Environment Variables in Production
Never hard-code secrets in your application code. In production, set environment variables through your cloud provider's dashboard or secrets manager.
Required environment variables: OPENAI_API_KEY ← Your OpenAI API key VALID_API_KEYS ← Comma-separated valid API keys for your users LANGCHAIN_API_KEY ← LangSmith key (optional but recommended) LANGCHAIN_TRACING_V2 ← Set to "true" to enable LangSmith tracing REDIS_URL ← Redis connection string (if using Redis for sessions)

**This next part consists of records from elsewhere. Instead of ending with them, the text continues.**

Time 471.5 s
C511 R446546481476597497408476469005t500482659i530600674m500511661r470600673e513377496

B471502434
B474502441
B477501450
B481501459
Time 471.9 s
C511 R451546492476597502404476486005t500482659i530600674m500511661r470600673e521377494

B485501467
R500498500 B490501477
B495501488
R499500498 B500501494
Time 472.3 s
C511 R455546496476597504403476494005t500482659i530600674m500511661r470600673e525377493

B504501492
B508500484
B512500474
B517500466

Monitoring Your Deployed App
Once deployed, you need to know if the app is running, how long requests take, and when errors occur.
Health Check Endpoint
@app.get("/health")
def health():
return {
"status": "ok",
"version": "1.0.0",
"sessions_active": len(sessions)
}
Configure your cloud provider to check /health every 30 seconds. If it returns anything other than HTTP 200, the provider restarts the application automatically.
Request Logging
import logging
import time
from fastapi import Request
@app.middleware("http")
async def log_requests(request: Request, call_next):
start = time.time()
response = await call_next(request)
duration = time.time() - start
logging.info(
f"{request.method} {request.url.path} "
f"→ {response.status_code} ({duration:.3f}s)"
)
return response
Cost Management for Production
Production AI applications can accumulate significant API costs if not managed carefully.

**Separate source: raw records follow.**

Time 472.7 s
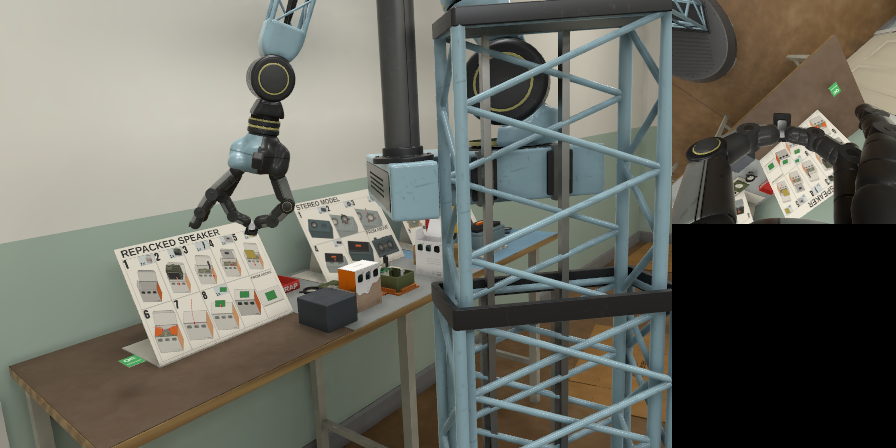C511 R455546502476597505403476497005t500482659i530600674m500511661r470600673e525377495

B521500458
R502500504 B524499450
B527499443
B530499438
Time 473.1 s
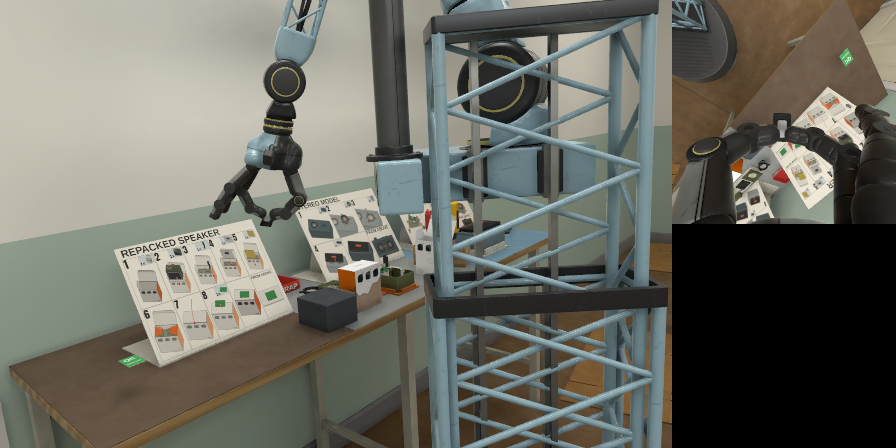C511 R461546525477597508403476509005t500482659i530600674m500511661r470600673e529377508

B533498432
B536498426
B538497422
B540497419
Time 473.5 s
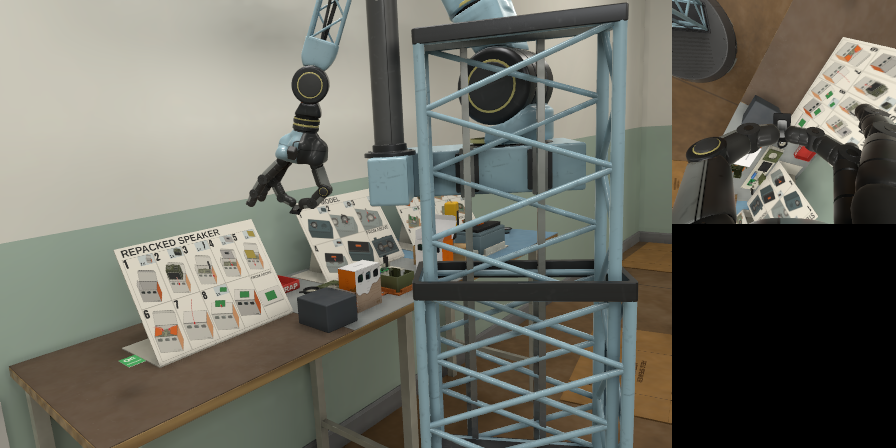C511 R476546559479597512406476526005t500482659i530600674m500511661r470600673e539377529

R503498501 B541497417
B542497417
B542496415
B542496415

Strategy How to Implement ────────────────────────────────────────────────────────────────── Cache frequent answers Store hash(question) → answer in Redis Limit response length Set max_tokens in model config Limit conversation history Keep only last 10 messages per session Use cheaper model for simple Q Route to gpt-3.5-turbo vs gpt-4o Set monthly spend alert Configure in OpenAI dashboard Charge users per query Track usage per API key
Simple Answer Cache
import hashlib
answer_cache = {} # Replace with Redis in production
def cached_chat(question: str, history: list) -> str:
# Create cache key from question (history excluded for simplicity)
cache_key = hashlib.md5(question.lower().strip().encode()).hexdigest()

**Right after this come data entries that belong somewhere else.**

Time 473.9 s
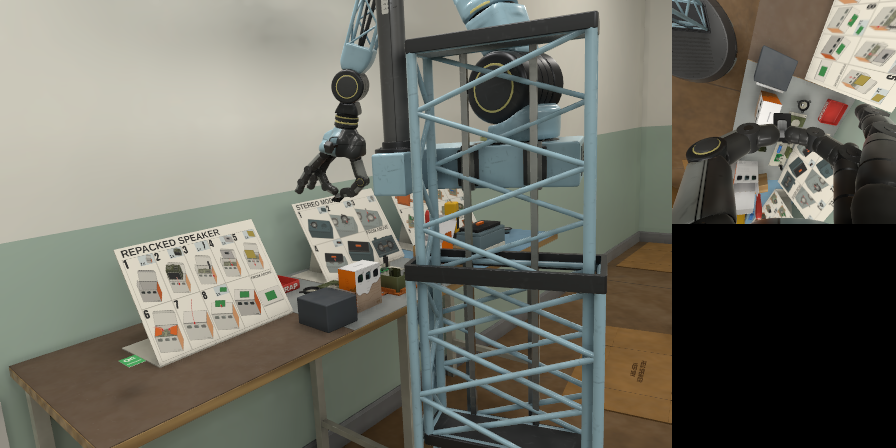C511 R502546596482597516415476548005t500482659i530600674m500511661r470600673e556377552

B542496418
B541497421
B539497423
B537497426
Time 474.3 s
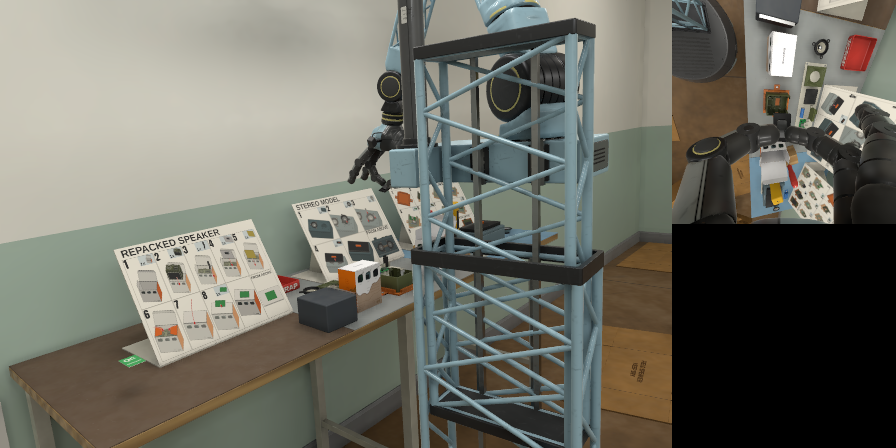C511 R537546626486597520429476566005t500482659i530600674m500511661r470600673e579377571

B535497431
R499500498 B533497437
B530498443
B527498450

if cache_key in answer_cache:
return answer_cache[cache_key] + " _(cached)_"
result = build_rag_response(question, history)
answer = result["answer"]
# Cache answers for frequently asked questions
answer_cache[cache_key] = answer
return answer
Full Deployment Checklist
Before going live, verify: Security: □ API key authentication on all endpoints □ Rate limiting enabled □ No secrets in source code or Dockerfile □ CORS restricted to known origins □ HTTPS enabled (SSL certificate) Reliability: □ Health check endpoint working □ Error handling returns friendly messages □ App restarts automatically on crash □ Max iterations/timeout set on agents Performance: □ Knowledge base built and cached on disk □ Answer caching for common questions □ Async endpoints for concurrent requests □ Response time tested under expected load Cost: □ max_tokens set on all model calls □ Conversation history trimmed □ Spend alerts configured in OpenAI dashboard Monitoring: □ Request logging active □ LangSmith tracing enabled □ Error alerts configured
Summary
Deploying a LangChain application means wrapping your chain logic in a FastAPI web service, containerizing it with Docker, and running it on a cloud VM or a platform like Render. FastAPI provides API endpoints, streaming support, authentication, and rate limiting. Docker ensures your app runs identically in every environment. Session IDs enable per-user conversation histories. Environment variables keep secrets out of source code. LangSmith provides production monitoring with zero code changes. Caching common answers cuts costs dramatically.